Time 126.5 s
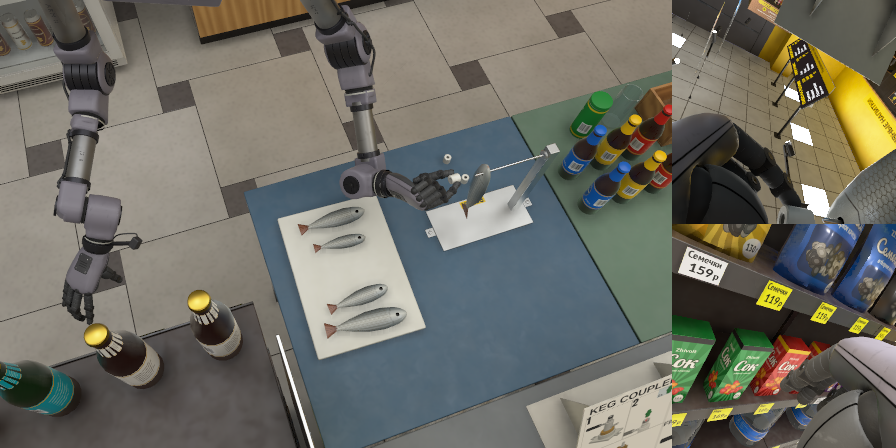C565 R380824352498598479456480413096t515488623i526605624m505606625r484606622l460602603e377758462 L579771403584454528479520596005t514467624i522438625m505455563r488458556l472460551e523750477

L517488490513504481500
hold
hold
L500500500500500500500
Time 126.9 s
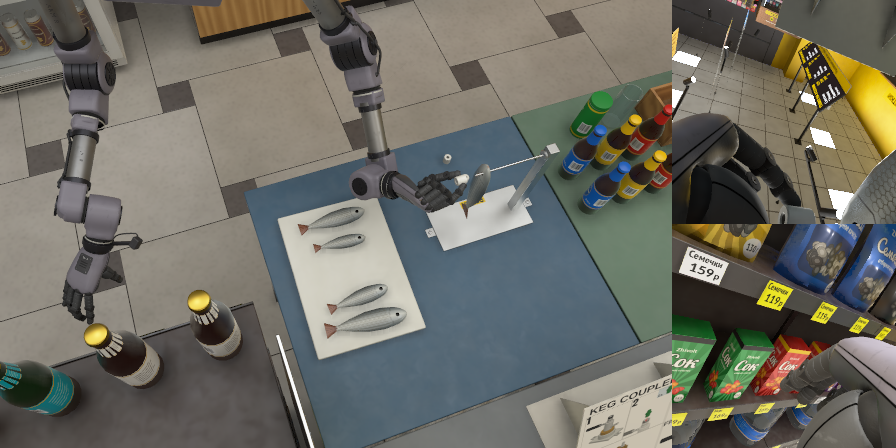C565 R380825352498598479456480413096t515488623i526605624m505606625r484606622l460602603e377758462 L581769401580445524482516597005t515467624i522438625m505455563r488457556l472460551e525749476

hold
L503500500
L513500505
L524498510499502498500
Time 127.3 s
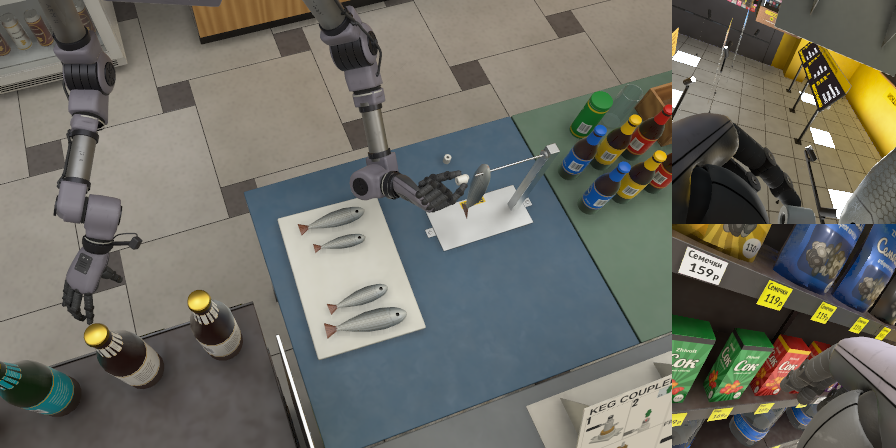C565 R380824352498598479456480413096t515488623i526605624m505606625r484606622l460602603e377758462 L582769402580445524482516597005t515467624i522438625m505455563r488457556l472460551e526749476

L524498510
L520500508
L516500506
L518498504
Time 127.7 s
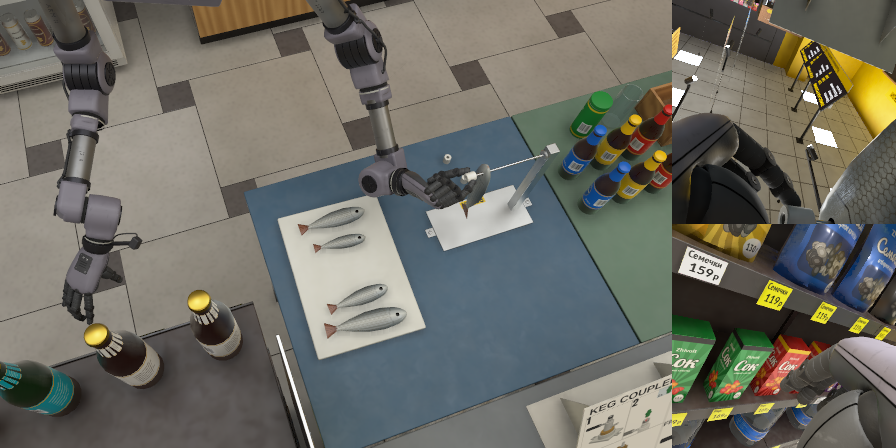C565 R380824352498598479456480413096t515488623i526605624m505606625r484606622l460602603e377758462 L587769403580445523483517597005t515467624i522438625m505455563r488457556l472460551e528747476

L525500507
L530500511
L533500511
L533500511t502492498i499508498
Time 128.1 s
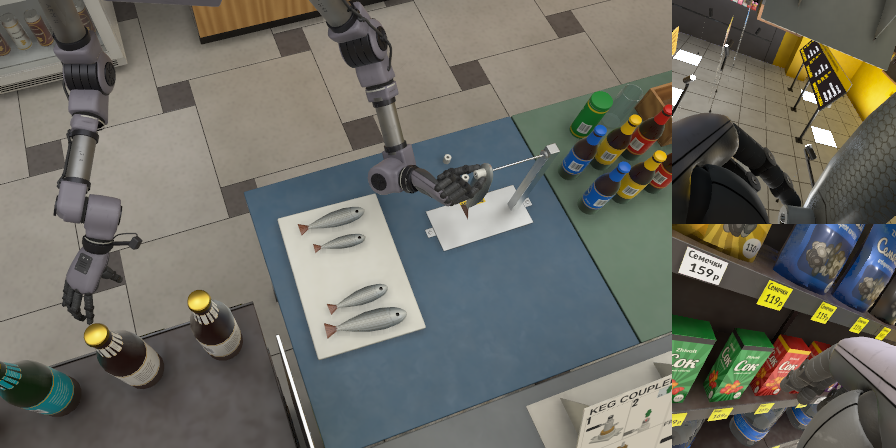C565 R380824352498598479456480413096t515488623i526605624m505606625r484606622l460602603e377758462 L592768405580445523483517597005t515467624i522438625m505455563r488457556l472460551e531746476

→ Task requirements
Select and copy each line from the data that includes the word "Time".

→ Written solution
Time 126.5 s
Time 126.9 s
Time 127.3 s
Time 127.7 s
Time 128.1 s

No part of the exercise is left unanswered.